Schlaue graue Vögel

Graupapageien sind teilweise schlau wie Schimpansen und dreijährige Kinder. WissenschafterInnen der Konrad Lorenz Forschungsstelle (KLF) in Grünau und des Departments für Verhaltensbiologie der Universität Wien zeigten, dass die Tiere logisch denken und zwei Schritte auf einmal schlussfolgern können.

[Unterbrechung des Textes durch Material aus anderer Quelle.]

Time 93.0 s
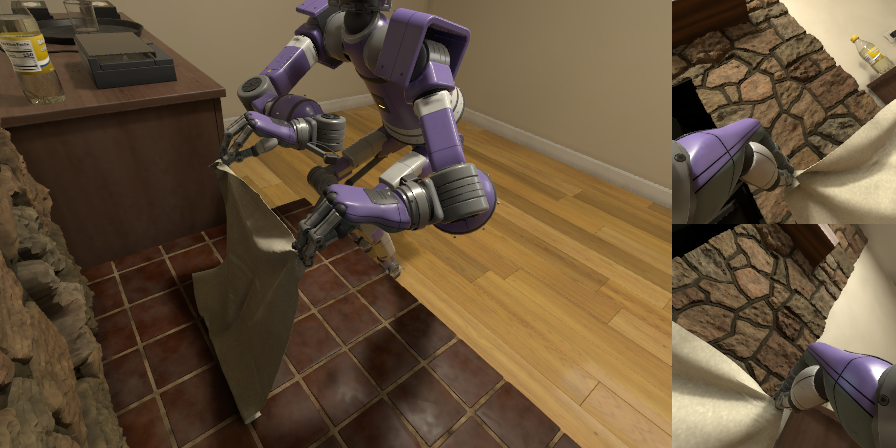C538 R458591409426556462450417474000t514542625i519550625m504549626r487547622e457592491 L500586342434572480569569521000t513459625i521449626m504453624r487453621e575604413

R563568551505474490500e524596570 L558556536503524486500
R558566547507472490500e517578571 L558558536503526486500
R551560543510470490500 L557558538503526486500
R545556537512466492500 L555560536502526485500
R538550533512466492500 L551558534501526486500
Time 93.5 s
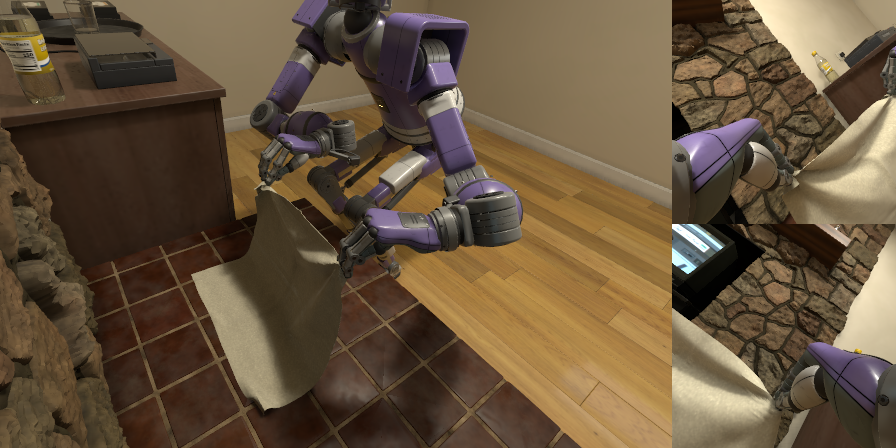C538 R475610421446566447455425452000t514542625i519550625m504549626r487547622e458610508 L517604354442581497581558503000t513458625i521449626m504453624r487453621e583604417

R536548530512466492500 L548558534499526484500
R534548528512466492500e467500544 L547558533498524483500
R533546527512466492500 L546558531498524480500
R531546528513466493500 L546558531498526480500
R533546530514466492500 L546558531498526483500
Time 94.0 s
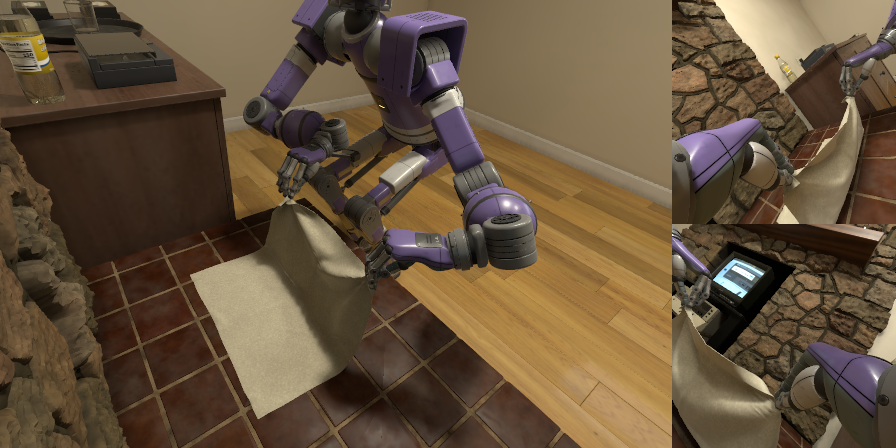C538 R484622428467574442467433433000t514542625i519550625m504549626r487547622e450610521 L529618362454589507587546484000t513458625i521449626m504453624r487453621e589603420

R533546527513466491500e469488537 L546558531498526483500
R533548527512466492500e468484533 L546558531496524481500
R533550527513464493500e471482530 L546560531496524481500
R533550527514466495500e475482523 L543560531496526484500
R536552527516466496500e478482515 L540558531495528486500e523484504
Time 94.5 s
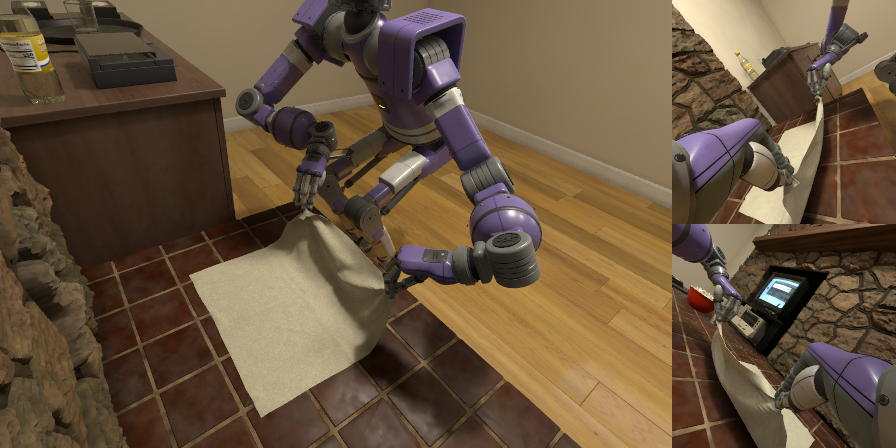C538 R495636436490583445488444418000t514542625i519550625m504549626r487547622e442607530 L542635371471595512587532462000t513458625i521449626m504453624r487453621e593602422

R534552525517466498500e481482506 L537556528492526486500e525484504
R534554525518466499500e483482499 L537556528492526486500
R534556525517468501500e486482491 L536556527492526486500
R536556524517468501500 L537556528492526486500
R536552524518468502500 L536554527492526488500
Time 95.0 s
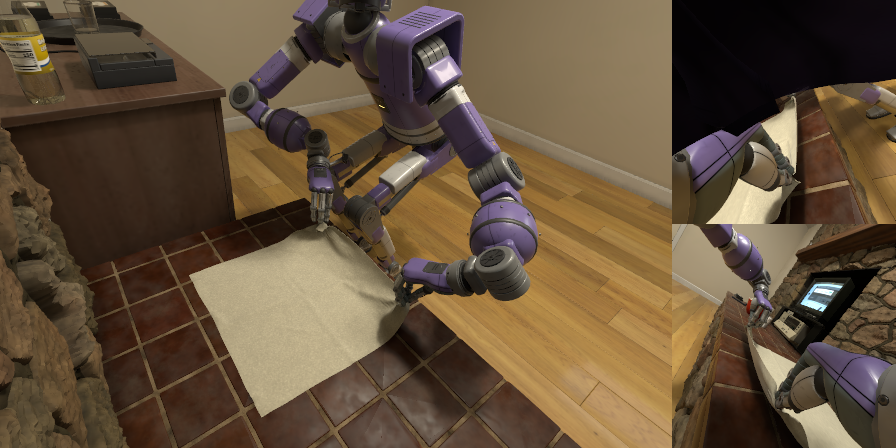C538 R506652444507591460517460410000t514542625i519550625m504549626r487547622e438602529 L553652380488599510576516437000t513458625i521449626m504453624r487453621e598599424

"Um so schlau wie Schimpansen zu sein, brauchen Papageien nicht ein ebenso großes Gehirn", erklärt Kurt Kotrschal vom Department für Verhaltensbiologie. Nicht die absolute Größe des Gehirns zähle, sondern wie groß es im Vergleich zum Körper ist. Wichtig sei vor allem das Großhirn. "Hier liegen Krähenvögel und manche Papageien mit der relativen Hirngröße im Bereich von Schimpansen, und die geistige Leistungsfähigkeit ist ebenfalls vergleichbar", so der Verhaltensforscher.

Der schlaue Vogel kriegt die Nuss


Dass die grauen Vögel teilweise so schlau sind wie dreijährige Kinder, zeigt eine an der Universität Wien gemeinsam mit der ARGE Papageienschutz durchgeführte Studie unter der Leitung von Christian Schlögl – der mittlerweile am Deutschen Primatenzentrum in Göttingen arbeitet. Die sechs "Studienteilnehmer" sind ehemalige Haustiere zwischen zehn und 35 Jahren. Im Versuch nimmt die Verhaltensforscherin Judith Schmidt vor einem Graupapagei zwei blaue Plastikbecher und schüttelt sie. In einem davon klappert es. Diesen Becher dreht der Papagei mit dem Schnabel um und genießt die Walnuss, die darin versteckt war. So weit, so einfach. Beim nächsten Versuch schüttelt Schmidt nur einen der beiden Becher. Dabei ist nichts zu hören. Der Papagei steuert den anderen Becher an – er hat offensichtlich begriffen, wo diesmal eine Nuss verborgen sein muss.


Verhaltensbiologin Judith Schmidt beim Experiment: Der Vogel hat gerade seine Wahl getroffen – und die verdiente Nuss hat er wohl kurz nach dem Schnappschuss genüsslich verspeist. (Foto: Arbeitsgemeinschaft Papageienschutz)



Bei der Suche nach der Nuss machte es für die Papageien keinen Unterschied, ob die ForscherInnen nun den leeren, den vollen oder beide Becher schüttelten. Wenn aus dem einen Becher keine Geräusche zu hören sind, schließen die Papageien, dass die Belohnung in dem anderen steckt. Auf Anhieb schafften das bis jetzt nur Menschenaffen und Kinder ab drei Jahren. Einigen Affenarten gelang es teilweise nach intensivem Training, Hunde lassen sich etwa auf Telefon-Klingeltöne dressieren, kommen aber nicht vom Fehlen eines Geräusches auf die richtige Spur.

Hin und her geschüttelt, nicht auf und ab

Die Graupapageien konnten besser erkennen, wo die Nuss versteckt war, wenn Schmidt die Becher waagrecht schüttelte, und nicht auf und ab. "Das ist ein Ergebnis, mit dem wir nicht gerechnet haben", sagte der Leiter der Studie, Christian Schlögl, der mittlerweile am Deutschen Primatenzentrum in Göttingen arbeitet. Die ForscherInnen vermuten, dass das Auf-und-ab-Schütteln die Papageien irritierte, weil es ihre Kopfbewegungen nachahmte.

Leben unter Graupapageien

"Über das Leben und Sozialsystem der Graupapageien weiß man nicht allzu viel, sie kommen in der Natur nur im Regenwald Afrikas vor", erzählt Schlögl. Dass sie nicht dumm sind, weiß man von "Alex", dem mittlerweile berühmten Graupapagei der renommierten US-Tierpsychologin Irene Pepperberg. "Er konnte über 200 Wörter äußern, Fragen beantworten und sagen, ob etwas mehr oder weniger ist", erzählt Schlögl. Machte ein anderer Graupapagei einen Fehler, so wurde er von Alex korrigiert. (APA)

Das Paper "Grey parrots use inferential reasoning based on acoustic cues alone" (AutorInnen: Christian Schloegl, Judith Schmidt, Markus Boeckle, Brigitte M. Weiß, Kurt Kotrschal) erschien am 8. August 2012 in den "Proceedings of the Royal Society B".